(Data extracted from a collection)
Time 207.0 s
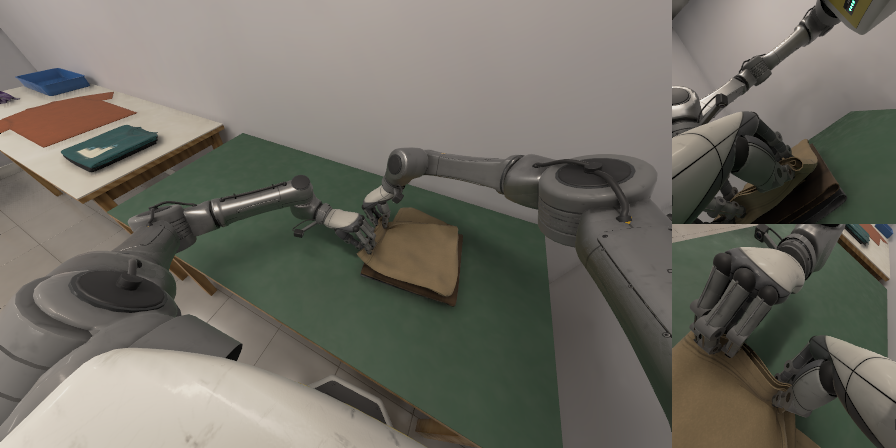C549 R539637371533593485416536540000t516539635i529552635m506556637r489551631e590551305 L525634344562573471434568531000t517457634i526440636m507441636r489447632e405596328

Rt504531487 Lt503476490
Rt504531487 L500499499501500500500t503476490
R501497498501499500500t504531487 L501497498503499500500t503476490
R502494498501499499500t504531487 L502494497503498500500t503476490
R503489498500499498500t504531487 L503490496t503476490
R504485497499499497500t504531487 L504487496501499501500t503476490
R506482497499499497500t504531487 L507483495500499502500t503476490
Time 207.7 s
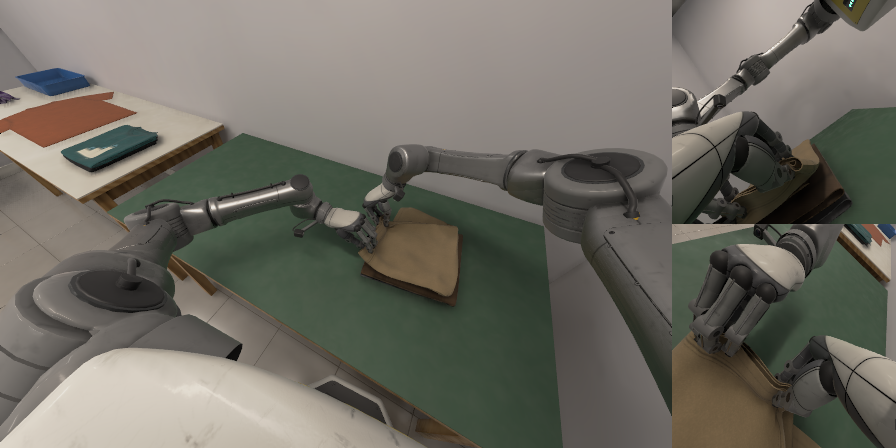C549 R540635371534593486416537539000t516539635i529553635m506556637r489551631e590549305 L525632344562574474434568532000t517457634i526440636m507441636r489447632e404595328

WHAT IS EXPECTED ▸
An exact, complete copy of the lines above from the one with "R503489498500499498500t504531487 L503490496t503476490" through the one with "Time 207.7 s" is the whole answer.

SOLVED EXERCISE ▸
R503489498500499498500t504531487 L503490496t503476490
R504485497499499497500t504531487 L504487496501499501500t503476490
R506482497499499497500t504531487 L507483495500499502500t503476490
Time 207.7 s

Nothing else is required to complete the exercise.